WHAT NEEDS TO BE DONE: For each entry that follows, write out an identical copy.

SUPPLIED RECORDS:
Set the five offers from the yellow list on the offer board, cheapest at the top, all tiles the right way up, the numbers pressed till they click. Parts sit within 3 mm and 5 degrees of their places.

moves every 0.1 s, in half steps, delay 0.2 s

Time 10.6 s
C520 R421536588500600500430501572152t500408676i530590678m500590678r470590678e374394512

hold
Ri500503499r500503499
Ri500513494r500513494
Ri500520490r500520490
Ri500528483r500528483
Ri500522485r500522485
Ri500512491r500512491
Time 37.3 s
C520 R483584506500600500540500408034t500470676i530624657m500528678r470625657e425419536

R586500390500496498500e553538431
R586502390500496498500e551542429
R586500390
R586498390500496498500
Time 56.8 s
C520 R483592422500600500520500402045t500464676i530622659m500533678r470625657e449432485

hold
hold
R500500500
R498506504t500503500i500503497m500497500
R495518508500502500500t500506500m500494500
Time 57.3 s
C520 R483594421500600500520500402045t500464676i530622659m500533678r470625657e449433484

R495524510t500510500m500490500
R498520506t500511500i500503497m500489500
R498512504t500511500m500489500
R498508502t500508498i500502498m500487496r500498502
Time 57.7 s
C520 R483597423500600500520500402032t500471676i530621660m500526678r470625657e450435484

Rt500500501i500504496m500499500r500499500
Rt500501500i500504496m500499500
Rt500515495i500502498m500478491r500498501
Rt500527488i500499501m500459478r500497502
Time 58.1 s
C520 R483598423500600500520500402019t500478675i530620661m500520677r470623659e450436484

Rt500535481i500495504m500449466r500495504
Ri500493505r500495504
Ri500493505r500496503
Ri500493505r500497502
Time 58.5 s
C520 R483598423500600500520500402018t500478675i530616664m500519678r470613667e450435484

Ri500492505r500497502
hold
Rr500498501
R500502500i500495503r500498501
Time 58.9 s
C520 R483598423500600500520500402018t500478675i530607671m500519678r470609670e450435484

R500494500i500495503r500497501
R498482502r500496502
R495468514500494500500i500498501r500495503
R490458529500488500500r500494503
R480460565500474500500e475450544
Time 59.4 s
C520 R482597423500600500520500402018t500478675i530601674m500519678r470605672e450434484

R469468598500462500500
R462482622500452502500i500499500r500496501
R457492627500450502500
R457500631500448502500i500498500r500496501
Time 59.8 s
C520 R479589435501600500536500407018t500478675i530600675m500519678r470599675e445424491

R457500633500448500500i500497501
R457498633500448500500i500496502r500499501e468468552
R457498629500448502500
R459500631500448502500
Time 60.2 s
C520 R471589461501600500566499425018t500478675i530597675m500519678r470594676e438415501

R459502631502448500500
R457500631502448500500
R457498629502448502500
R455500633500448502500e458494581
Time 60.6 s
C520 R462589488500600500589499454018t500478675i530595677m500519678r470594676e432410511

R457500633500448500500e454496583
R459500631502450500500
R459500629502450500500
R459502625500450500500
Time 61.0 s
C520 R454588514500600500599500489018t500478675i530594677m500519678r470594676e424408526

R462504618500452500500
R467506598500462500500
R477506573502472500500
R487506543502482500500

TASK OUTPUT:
Set the five offers from the yellow list on the offer board, cheapest at the top, all tiles the right way up, the numbers pressed till they click. Parts sit within 3 mm and 5 degrees of their places.

moves every 0.1 s, in half steps, delay 0.2 s

Time 10.6 s
C520 R421536588500600500430501572152t500408676i530590678m500590678r470590678e374394512

hold
Ri500503499r500503499
Ri500513494r500513494
Ri500520490r500520490
Ri500528483r500528483
Ri500522485r500522485
Ri500512491r500512491
Time 37.3 s
C520 R483584506500600500540500408034t500470676i530624657m500528678r470625657e425419536

R586500390500496498500e553538431
R586502390500496498500e551542429
R586500390
R586498390500496498500
Time 56.8 s
C520 R483592422500600500520500402045t500464676i530622659m500533678r470625657e449432485

hold
hold
R500500500
R498506504t500503500i500503497m500497500
R495518508500502500500t500506500m500494500
Time 57.3 s
C520 R483594421500600500520500402045t500464676i530622659m500533678r470625657e449433484

R495524510t500510500m500490500
R498520506t500511500i500503497m500489500
R498512504t500511500m500489500
R498508502t500508498i500502498m500487496r500498502
Time 57.7 s
C520 R483597423500600500520500402032t500471676i530621660m500526678r470625657e450435484

Rt500500501i500504496m500499500r500499500
Rt500501500i500504496m500499500
Rt500515495i500502498m500478491r500498501
Rt500527488i500499501m500459478r500497502
Time 58.1 s
C520 R483598423500600500520500402019t500478675i530620661m500520677r470623659e450436484

Rt500535481i500495504m500449466r500495504
Ri500493505r500495504
Ri500493505r500496503
Ri500493505r500497502
Time 58.5 s
C520 R483598423500600500520500402018t500478675i530616664m500519678r470613667e450435484

Ri500492505r500497502
hold
Rr500498501
R500502500i500495503r500498501
Time 58.9 s
C520 R483598423500600500520500402018t500478675i530607671m500519678r470609670e450435484

R500494500i500495503r500497501
R498482502r500496502
R495468514500494500500i500498501r500495503
R490458529500488500500r500494503
R480460565500474500500e475450544
Time 59.4 s
C520 R482597423500600500520500402018t500478675i530601674m500519678r470605672e450434484

R469468598500462500500
R462482622500452502500i500499500r500496501
R457492627500450502500
R457500631500448502500i500498500r500496501
Time 59.8 s
C520 R479589435501600500536500407018t500478675i530600675m500519678r470599675e445424491

R457500633500448500500i500497501
R457498633500448500500i500496502r500499501e468468552
R457498629500448502500
R459500631500448502500
Time 60.2 s
C520 R471589461501600500566499425018t500478675i530597675m500519678r470594676e438415501

R459502631502448500500
R457500631502448500500
R457498629502448502500
R455500633500448502500e458494581
Time 60.6 s
C520 R462589488500600500589499454018t500478675i530595677m500519678r470594676e432410511

R457500633500448500500e454496583
R459500631502450500500
R459500629502450500500
R459502625500450500500
Time 61.0 s
C520 R454588514500600500599500489018t500478675i530594677m500519678r470594676e424408526

R462504618500452500500
R467506598500462500500
R477506573502472500500
R487506543502482500500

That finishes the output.